Feminists want women to stop being deemed “hysterical” or assumed to be “pms-ing” when they are upset because men’s anger isn’t dismissed so easily, and is often viewed as justified and reasonable. To dismiss a woman’s passion with such insulting assumptions is another way to silence her voice in the conversation. Do women get unreasonably upset sometimes? Sure. So do men. Let’s not pretend otherwise and instead do the work of assessing everyone’s thoughts and opinions equally, not just writing people off because it’s easier.

 

Feminists believe that men should get and use family leave as much as women – whether it is to be home with a newborn or to care for a sick family member.
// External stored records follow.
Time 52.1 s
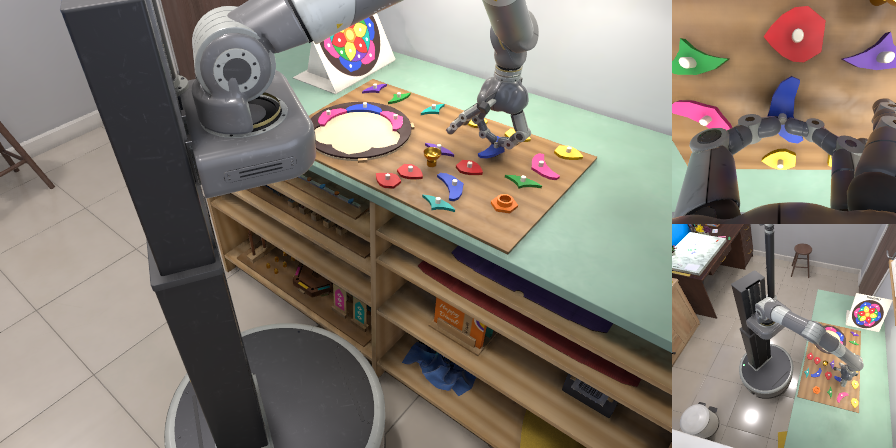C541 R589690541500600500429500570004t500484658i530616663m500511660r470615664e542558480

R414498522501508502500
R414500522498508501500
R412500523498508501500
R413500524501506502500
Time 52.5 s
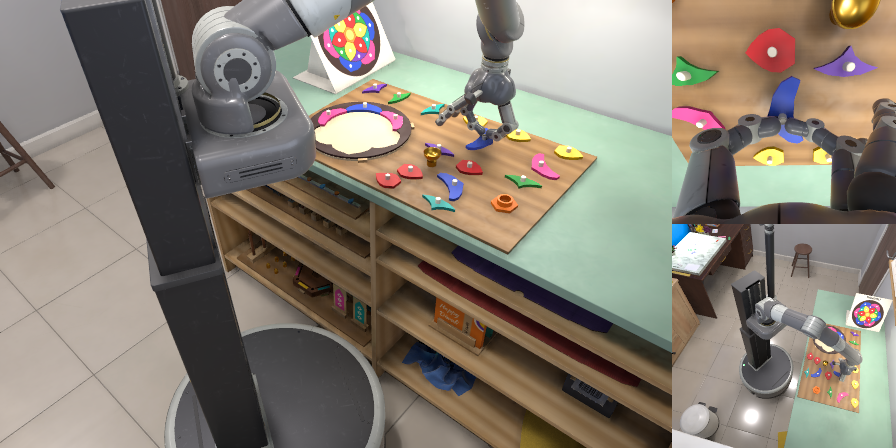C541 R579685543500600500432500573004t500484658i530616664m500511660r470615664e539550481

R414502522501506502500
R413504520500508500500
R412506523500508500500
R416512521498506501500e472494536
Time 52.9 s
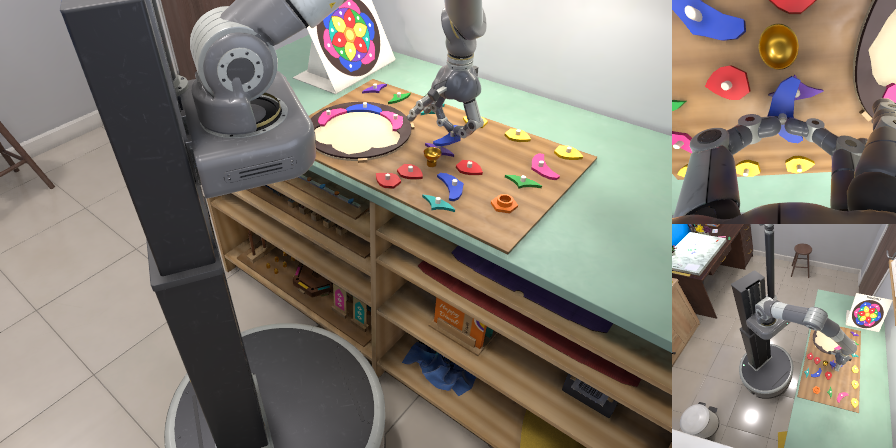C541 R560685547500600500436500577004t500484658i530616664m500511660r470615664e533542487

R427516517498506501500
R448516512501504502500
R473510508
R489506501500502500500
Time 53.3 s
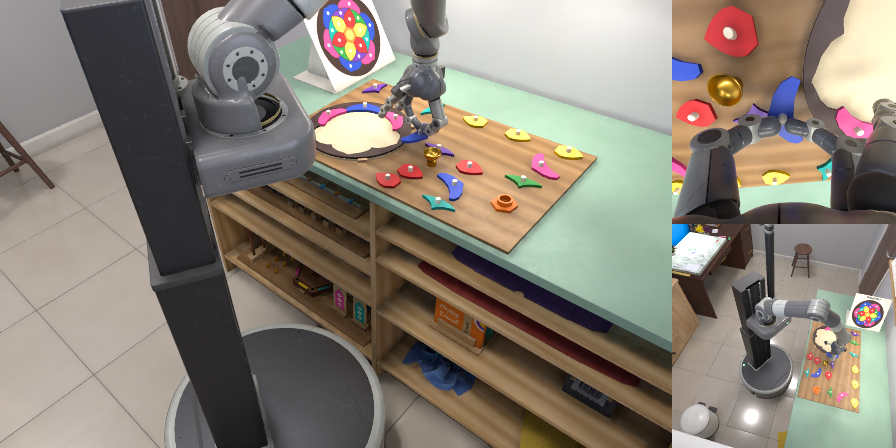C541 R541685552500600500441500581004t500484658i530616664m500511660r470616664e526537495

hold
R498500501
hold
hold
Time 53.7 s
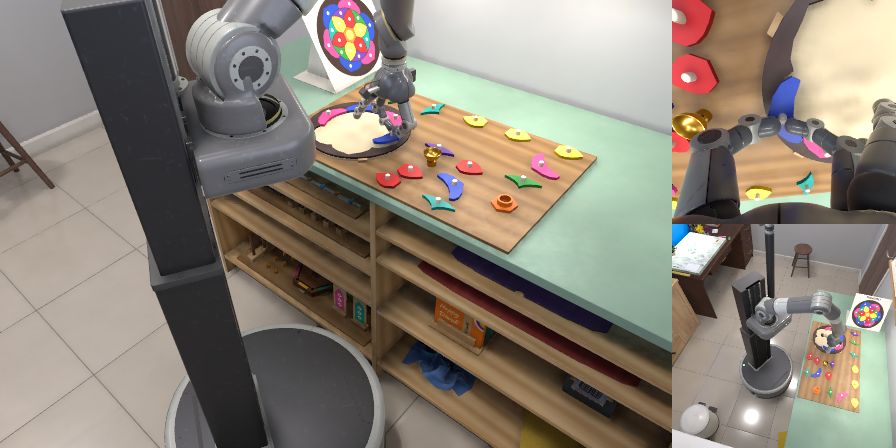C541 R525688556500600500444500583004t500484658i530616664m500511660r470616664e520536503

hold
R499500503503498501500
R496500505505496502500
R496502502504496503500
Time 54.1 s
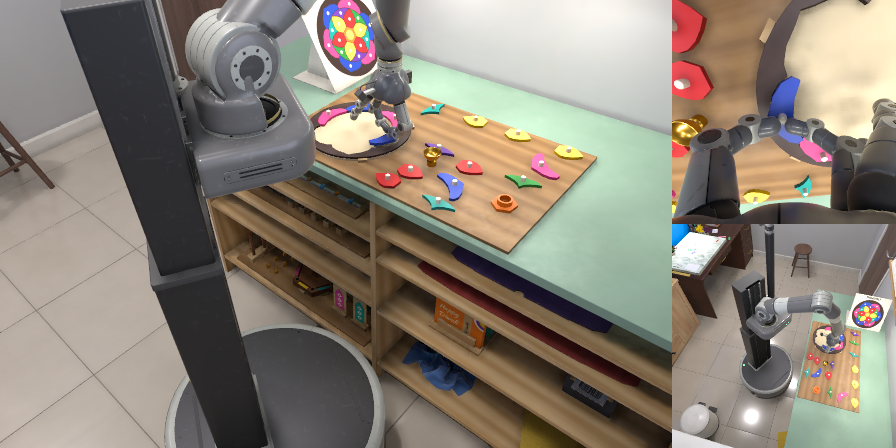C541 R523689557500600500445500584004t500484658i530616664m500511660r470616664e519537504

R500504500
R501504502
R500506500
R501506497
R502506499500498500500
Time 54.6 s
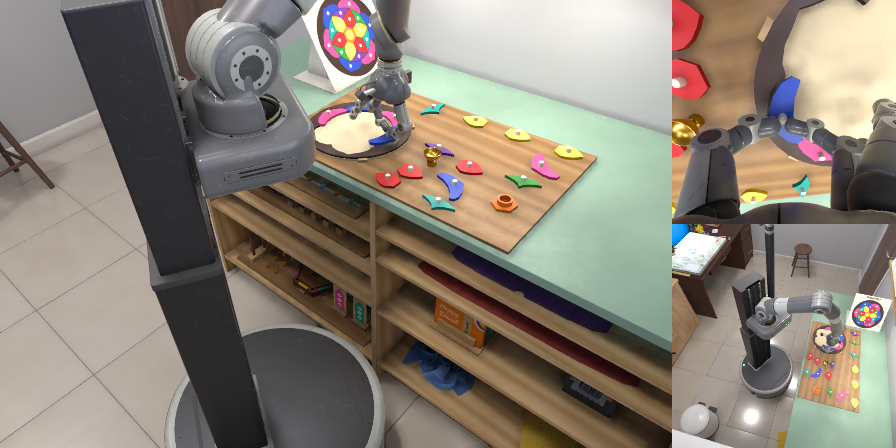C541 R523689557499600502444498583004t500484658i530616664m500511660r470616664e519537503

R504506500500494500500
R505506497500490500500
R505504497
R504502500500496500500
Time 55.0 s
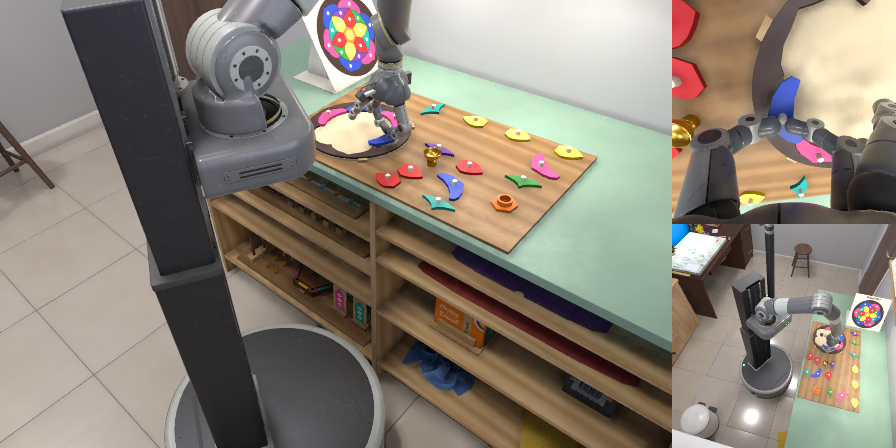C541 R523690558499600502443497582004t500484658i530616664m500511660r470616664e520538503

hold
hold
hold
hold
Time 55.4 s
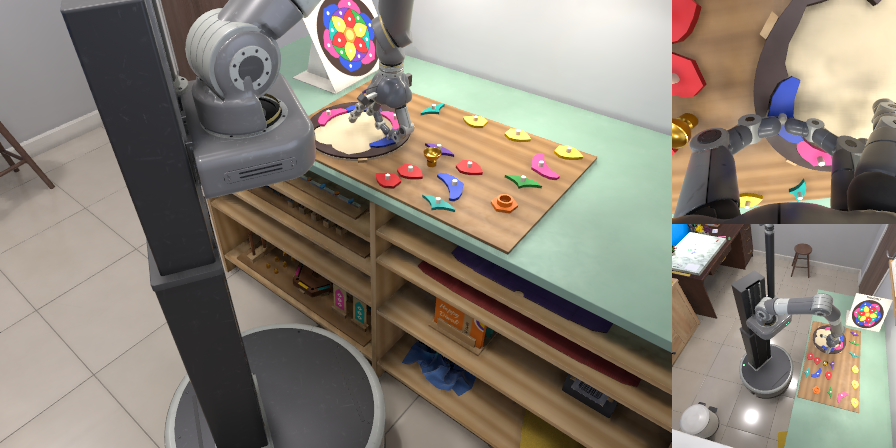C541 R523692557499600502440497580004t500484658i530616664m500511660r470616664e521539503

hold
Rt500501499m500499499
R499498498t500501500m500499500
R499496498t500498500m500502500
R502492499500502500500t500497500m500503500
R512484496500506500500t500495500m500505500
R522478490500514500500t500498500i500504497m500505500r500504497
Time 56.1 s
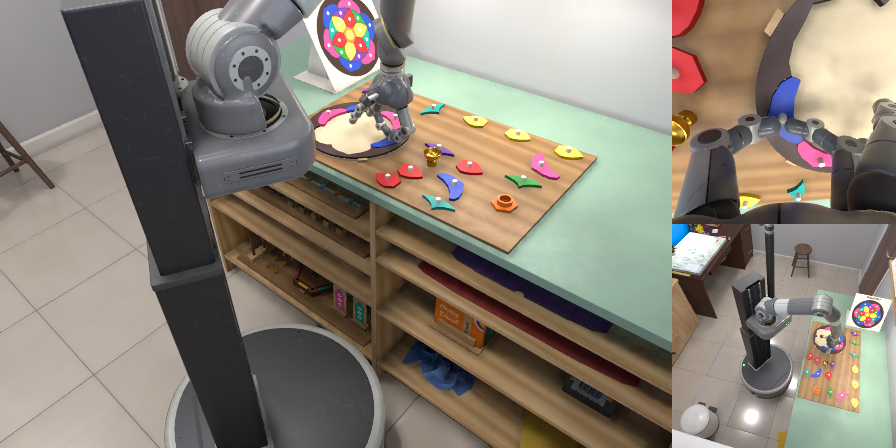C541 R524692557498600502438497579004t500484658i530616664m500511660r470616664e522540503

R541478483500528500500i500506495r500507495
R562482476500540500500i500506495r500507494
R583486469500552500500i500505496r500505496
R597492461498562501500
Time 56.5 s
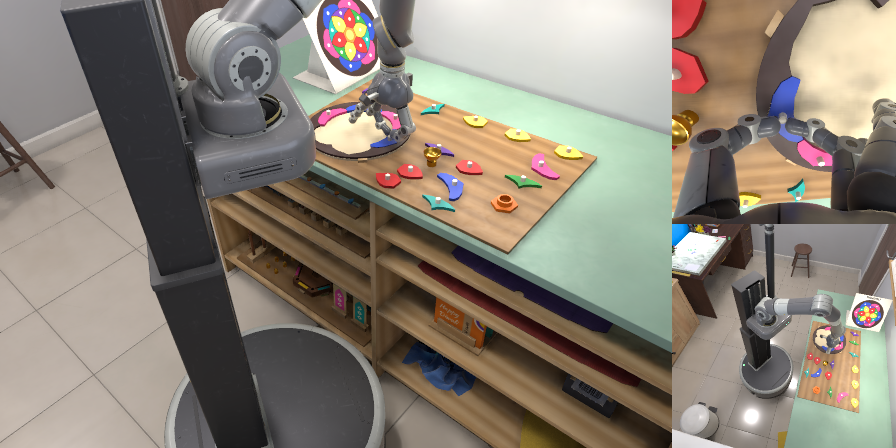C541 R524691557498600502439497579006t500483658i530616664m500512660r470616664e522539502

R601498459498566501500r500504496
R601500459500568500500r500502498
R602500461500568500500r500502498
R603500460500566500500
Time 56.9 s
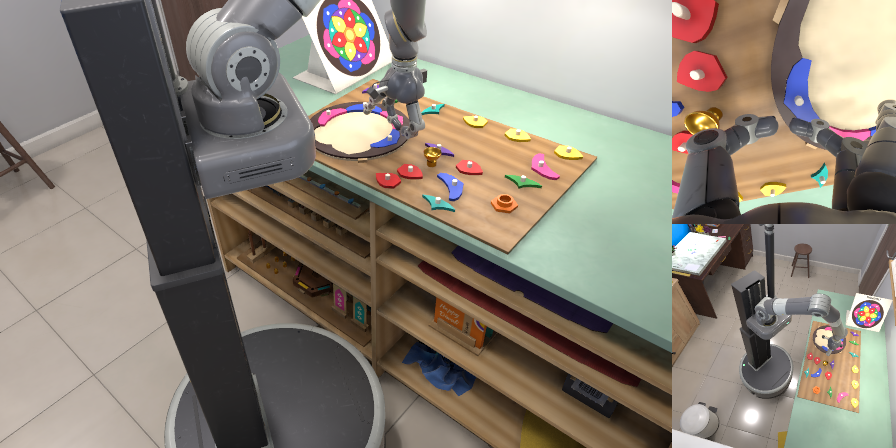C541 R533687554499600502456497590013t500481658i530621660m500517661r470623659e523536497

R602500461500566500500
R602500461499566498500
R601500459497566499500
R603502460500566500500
Men are important parts of a family too and what they contribute (as a person, not just financially) matters.

 

When you see feminists post about that time only women showed up to work in the senate, or how companies with female CEO’s performed better, or just generally remarkable women, we’re not saying anything bad about men, what we’re saying is: women deserve a spot at the table of power too. What we are doing is encouraging women and girls to keep showing up and showing that women are not merely sidekicks or sex objects: women are smart, strong, and talented too – not just “for girls”, but for real.

 

“Feminism isn’t about making women stronger. Women are already strong. It’s about changing the way the world perceives that strength.” – G. D. Anderson

 

We believe a society in which men and women share the power as equals is a world in which everyone will be better off.

 

My father was the first man who spoke into my life, and thankfully, he is a feminist. Being a father to two girls, he’s said what else would he be but someone who wants equal rights and opportunities for his children?

 

If this isn’t what you thought feminism was about, then let that old idea go. This is what feminism is about: equality and opportunity. With that new knowledge, why wouldn’t you be a feminist?